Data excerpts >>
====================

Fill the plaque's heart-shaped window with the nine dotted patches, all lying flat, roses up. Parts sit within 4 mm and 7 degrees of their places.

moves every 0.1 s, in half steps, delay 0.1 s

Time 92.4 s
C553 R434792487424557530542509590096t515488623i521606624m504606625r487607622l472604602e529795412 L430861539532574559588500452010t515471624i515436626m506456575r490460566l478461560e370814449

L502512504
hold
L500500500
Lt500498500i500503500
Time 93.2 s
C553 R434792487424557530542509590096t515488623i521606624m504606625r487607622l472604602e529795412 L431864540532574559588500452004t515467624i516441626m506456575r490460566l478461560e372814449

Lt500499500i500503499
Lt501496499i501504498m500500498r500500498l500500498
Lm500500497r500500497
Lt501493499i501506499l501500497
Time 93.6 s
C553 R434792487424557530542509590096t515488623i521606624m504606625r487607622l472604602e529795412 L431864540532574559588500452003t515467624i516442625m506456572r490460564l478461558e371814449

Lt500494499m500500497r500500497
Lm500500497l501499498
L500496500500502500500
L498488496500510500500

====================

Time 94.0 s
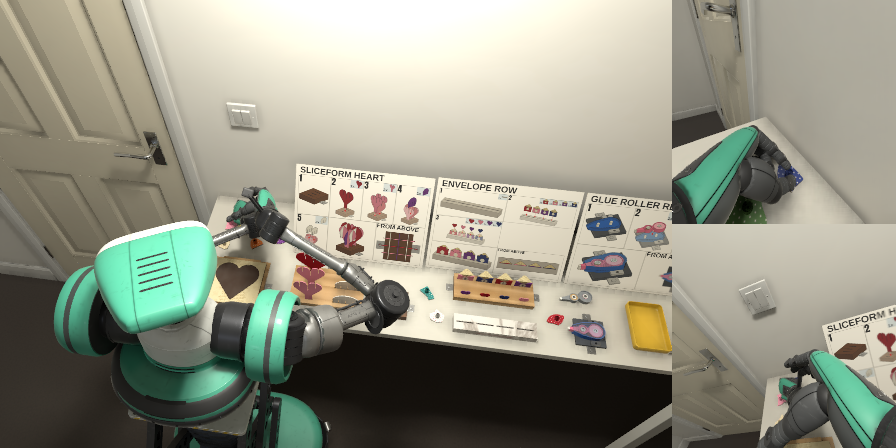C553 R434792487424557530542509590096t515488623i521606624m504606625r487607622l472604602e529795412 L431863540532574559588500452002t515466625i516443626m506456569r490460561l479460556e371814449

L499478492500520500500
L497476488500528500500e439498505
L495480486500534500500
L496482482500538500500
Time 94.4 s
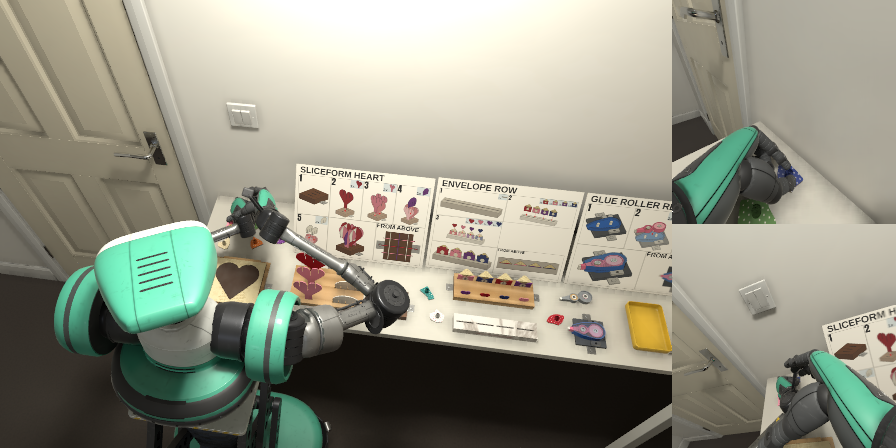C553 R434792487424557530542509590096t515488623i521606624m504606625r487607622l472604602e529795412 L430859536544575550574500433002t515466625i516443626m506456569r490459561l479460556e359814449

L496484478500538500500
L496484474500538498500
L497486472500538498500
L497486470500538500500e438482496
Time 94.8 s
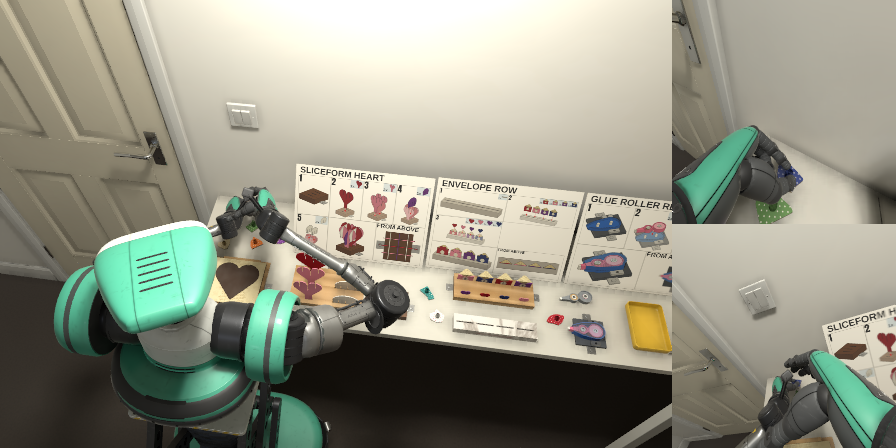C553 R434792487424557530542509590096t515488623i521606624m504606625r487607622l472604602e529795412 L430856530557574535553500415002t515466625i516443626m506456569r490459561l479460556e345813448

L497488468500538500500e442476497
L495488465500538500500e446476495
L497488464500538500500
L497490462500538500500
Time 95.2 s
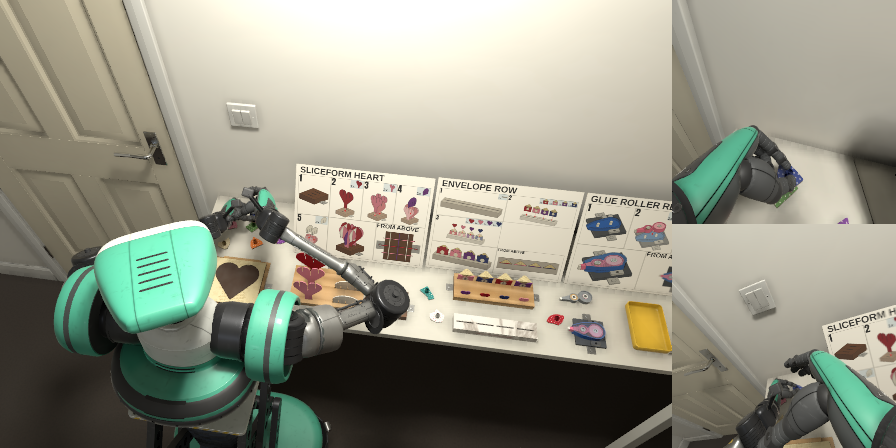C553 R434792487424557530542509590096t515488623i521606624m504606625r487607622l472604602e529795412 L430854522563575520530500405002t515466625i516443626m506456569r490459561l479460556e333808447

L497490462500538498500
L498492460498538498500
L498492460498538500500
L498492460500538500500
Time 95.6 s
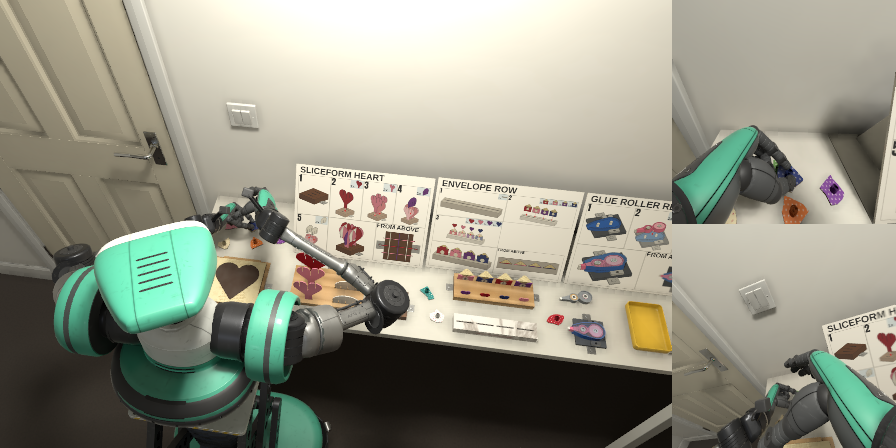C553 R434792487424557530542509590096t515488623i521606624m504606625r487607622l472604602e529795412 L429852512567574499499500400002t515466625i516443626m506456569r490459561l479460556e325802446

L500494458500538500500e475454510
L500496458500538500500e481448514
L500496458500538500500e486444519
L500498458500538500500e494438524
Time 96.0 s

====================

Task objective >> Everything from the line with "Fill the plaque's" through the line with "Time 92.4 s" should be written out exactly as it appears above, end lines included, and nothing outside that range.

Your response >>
Fill the plaque's heart-shaped window with the nine dotted patches, all lying flat, roses up. Parts sit within 4 mm and 7 degrees of their places.

moves every 0.1 s, in half steps, delay 0.1 s

Time 92.4 s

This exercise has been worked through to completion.